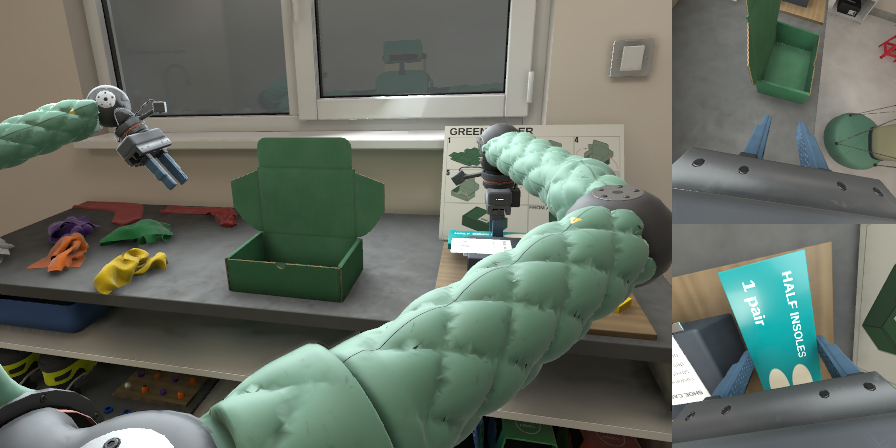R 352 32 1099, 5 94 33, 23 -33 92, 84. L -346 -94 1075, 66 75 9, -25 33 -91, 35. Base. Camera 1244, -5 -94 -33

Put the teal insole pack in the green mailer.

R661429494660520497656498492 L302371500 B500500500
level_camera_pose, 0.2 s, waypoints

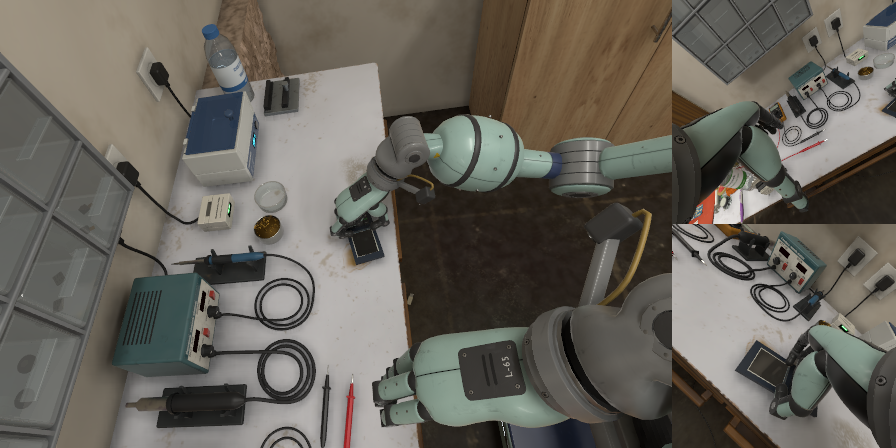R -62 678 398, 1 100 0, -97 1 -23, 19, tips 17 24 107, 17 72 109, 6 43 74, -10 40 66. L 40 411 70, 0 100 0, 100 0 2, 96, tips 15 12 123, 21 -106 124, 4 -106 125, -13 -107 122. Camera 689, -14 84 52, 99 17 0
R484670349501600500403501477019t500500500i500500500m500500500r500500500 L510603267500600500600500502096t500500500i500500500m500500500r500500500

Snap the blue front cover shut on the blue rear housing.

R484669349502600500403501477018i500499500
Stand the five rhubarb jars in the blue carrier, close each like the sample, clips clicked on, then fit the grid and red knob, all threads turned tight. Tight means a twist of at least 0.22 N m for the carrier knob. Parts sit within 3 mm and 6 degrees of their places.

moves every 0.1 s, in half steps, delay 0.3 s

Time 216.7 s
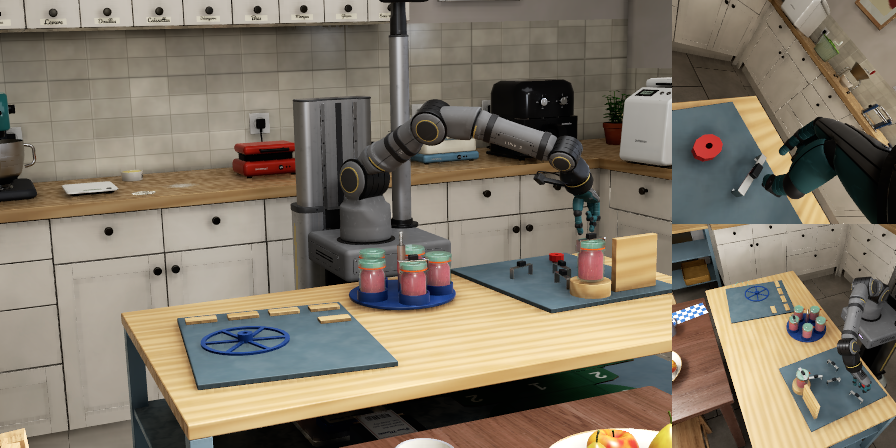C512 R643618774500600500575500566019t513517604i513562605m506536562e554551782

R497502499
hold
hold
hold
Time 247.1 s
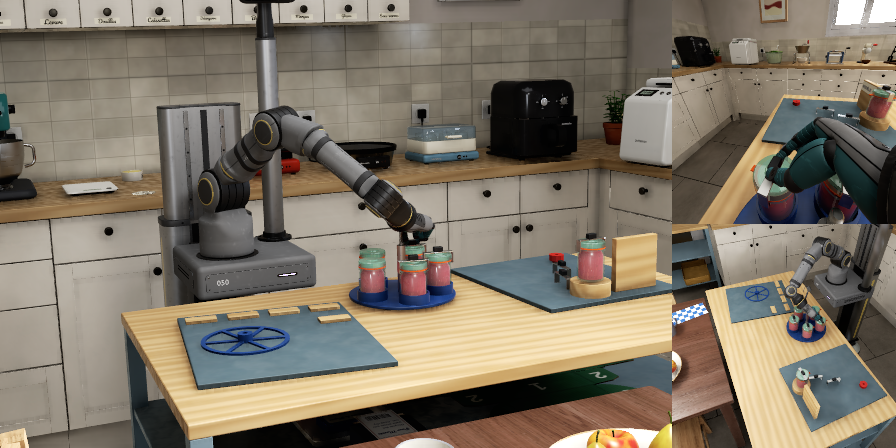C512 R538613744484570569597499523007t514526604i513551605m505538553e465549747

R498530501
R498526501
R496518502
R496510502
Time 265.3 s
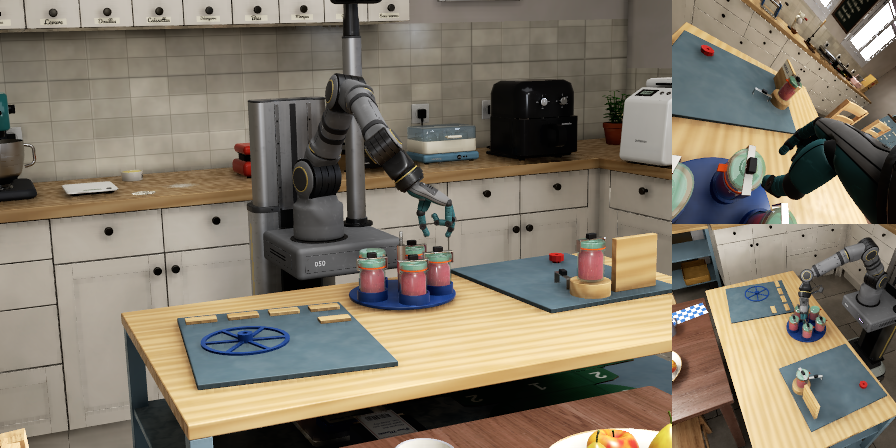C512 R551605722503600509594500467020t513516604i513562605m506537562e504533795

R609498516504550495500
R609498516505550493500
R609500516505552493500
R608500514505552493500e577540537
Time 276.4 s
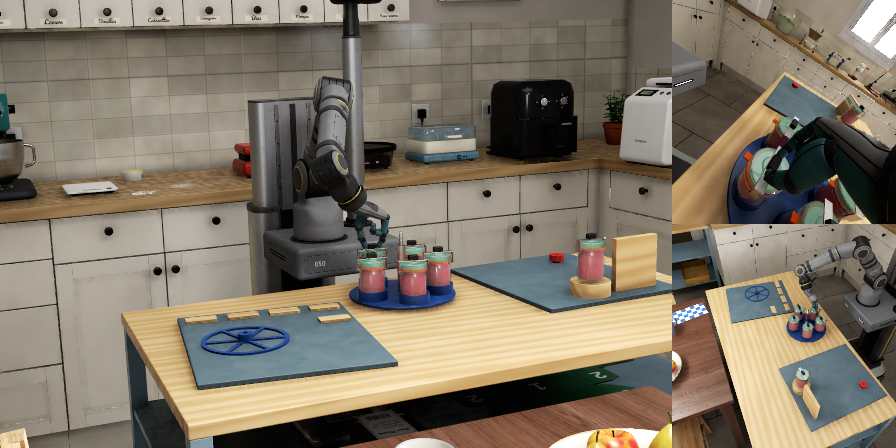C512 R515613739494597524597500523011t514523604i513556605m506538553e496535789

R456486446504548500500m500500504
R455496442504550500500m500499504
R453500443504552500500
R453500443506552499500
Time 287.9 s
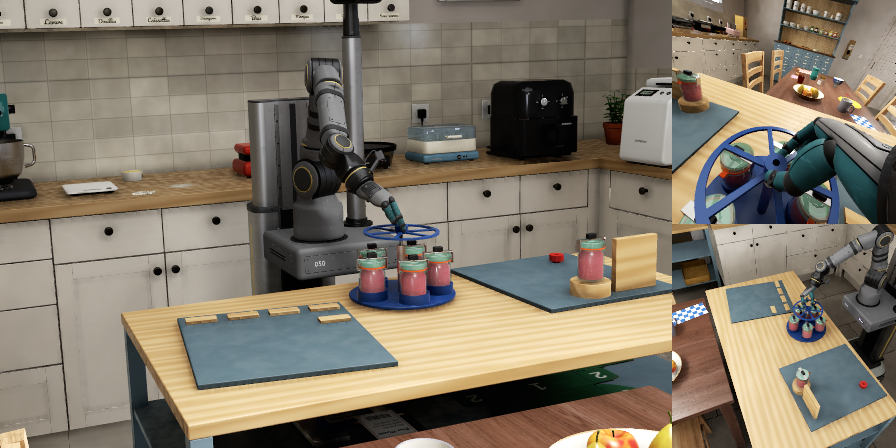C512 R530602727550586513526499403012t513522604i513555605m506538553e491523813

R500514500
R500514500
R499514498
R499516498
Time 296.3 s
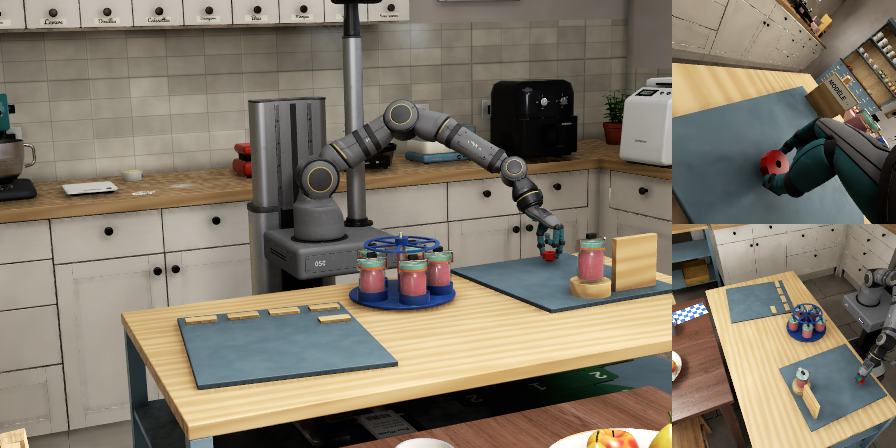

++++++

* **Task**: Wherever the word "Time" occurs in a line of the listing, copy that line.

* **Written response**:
Time 216.7 s
Time 247.1 s
Time 265.3 s
Time 276.4 s
Time 287.9 s
Time 296.3 s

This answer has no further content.